Camilla is an Italian designer based in Milan who is not afraid to represent her most hidden thoughts, giving free rein to her unconscious. She has studied across Europe and graduated both in Design and Philosophy, building
her unique style.
We had a conversation with Camilla to learn more about her career as a designer and her extraordinary visions. Abstraction seems to be a key word.

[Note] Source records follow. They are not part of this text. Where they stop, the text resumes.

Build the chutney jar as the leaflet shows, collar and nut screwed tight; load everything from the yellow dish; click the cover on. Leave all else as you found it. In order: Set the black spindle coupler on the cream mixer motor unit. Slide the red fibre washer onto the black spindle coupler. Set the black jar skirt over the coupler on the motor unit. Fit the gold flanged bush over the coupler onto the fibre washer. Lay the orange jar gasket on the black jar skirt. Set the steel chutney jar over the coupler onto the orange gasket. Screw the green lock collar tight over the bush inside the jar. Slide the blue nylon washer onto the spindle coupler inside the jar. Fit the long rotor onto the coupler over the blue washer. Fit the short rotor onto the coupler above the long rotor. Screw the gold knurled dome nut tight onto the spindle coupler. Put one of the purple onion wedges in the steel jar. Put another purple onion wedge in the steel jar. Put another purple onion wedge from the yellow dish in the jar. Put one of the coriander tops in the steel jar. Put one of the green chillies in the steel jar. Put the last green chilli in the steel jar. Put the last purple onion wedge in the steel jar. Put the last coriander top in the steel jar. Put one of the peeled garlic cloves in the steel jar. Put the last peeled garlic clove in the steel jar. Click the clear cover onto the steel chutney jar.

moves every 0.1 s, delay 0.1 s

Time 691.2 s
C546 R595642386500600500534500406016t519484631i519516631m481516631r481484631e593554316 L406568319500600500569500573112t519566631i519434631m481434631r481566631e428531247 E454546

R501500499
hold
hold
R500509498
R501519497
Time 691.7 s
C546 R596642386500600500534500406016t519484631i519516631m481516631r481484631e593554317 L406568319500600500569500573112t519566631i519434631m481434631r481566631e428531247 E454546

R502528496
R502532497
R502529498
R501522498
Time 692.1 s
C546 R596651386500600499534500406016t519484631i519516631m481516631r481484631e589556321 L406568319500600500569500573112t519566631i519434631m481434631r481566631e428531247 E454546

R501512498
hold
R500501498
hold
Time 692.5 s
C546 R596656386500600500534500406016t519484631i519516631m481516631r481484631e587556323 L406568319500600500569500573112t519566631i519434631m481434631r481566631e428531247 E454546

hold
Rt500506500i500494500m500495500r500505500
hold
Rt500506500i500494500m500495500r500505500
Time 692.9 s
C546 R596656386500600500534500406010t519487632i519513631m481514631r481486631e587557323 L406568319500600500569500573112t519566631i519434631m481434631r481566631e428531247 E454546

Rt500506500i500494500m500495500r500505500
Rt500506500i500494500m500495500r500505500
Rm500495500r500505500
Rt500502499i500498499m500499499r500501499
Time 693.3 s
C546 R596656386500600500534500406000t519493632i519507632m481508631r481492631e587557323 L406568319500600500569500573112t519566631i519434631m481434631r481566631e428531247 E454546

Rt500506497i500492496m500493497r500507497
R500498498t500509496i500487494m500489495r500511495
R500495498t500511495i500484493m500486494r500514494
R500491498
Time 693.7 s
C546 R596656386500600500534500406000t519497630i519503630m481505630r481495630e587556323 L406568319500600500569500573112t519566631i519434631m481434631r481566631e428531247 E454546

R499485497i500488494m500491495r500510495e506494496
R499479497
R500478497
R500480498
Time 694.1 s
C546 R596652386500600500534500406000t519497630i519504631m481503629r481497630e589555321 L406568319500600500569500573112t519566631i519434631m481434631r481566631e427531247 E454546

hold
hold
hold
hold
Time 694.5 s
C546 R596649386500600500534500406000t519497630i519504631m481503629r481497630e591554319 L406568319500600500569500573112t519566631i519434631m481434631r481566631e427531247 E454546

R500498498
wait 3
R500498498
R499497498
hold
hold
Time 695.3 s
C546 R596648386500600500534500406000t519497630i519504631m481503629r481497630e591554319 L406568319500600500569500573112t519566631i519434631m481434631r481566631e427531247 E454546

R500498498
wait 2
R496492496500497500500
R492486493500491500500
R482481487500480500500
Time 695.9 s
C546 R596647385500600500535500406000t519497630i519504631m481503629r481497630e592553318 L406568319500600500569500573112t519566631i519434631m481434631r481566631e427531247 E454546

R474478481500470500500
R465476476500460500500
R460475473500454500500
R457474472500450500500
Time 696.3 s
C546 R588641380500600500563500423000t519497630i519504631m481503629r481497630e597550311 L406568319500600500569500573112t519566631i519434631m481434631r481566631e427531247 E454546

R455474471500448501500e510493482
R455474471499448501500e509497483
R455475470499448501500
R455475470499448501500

Hello Camilla, tell us about yourself.
I am a designer prone to abstraction. During self initiated projects, when I feel
fear from prerequisites such as a client brief or industrial production
technicalities, I often find myself on the wide and blurred border between art
and design.
How are you doing? What does your usual day look like?
I am doing fine, thankfully. Regular days: I wake up sleepy, drink lots of tea
and step towards the world to conquer.


Learned a lot from Scottish strength, heart and pride and I learned a lot from Finnish discretion and pace of life. Afterwards I worked in London, where I met the justly legendary English awkwardness and humour.
Where did you grow up? Tell us about the place.
I grew up in Garda, a small village by the lake of the same name, in northern
Italy: chaotic cosmopolis for viewers during the summer, waste land for
melancholic souls during the winter; priceless views, pedalos, everybody knows
everybody, ducks and everything.
Which cities / countries have you studied/lived in ? What is the most
striking difference in attitudes or cultural aspects you enjoyed noticing ?
I started moving during high school, I studied for one year in Perugia. Already
there was much to notice. Like hearing my own native accent on the train to
Garda after I had spent one year away. A shockingly amusing experience.Then
I studied Philosophy in Padova and Bologna universities and I can tell culture
changes so much from city to city within Italy that I was well trained for
change when I moved from Milan, where I started design studies, to Glasgow
and Helsinki, where I completed them. I learned a lot from Scottish strength,
heart and pride and I learned a lot from Finnish discretion and pace of life.
Afterwards I worked in London, where I met the justly legendary English
awkwardness and humor, and Portugal, the one Mediterranean country
untouched by the Mediterranean sea. Entering into details would be perilous, I
refrain.


When did you move to Milan. How was the move? How are the
opportunities as a product/industrial designer in Milan?
I moved to Milan about 3 years ago because of my current main job. The move
was quite uneventful as I lived in Milan in the past. Being In Milan area has big
pros for designers: lots of companies, big and small brands, lots of
virtuous entrepreneurship and proclivity towards collaborations with designers;
last but not least lots of cultural and social events, cultural inputs, people,
interesting people, press.
Looking at yourself back then, when making this decision, what would be
your advice to your younger self?
God save me from time travel paradox.
"I try to force my hand and create new and more promiscuous links between objects, narrative and tools."
How would you describe your art and what are your inspirations?
A recurring theme in my research is the relationship between nature and
culture. It is known how western culture has strayed from its ancestral roots,
from its necessary visceral ties to nature. While visiting museums or reading
natural history texts I try to reinterpret the link between contents - the objects
of study - and containers - both the concrete ones (pages, typefaces, display
cases, vases, pins) and conceptual ones (classifications, measurements,
narrations). I try to force my hand and create new and more promiscuous links
between objects, narrative and tools. This is the case, for example, of
Metamorphosis, created with the artist Simone Crestani, in which the
parallelism between beetles melting and the processing of glass blowing has
led to a collection of vases that are a new syncretism between concepts and
concrete realities of nature and culture.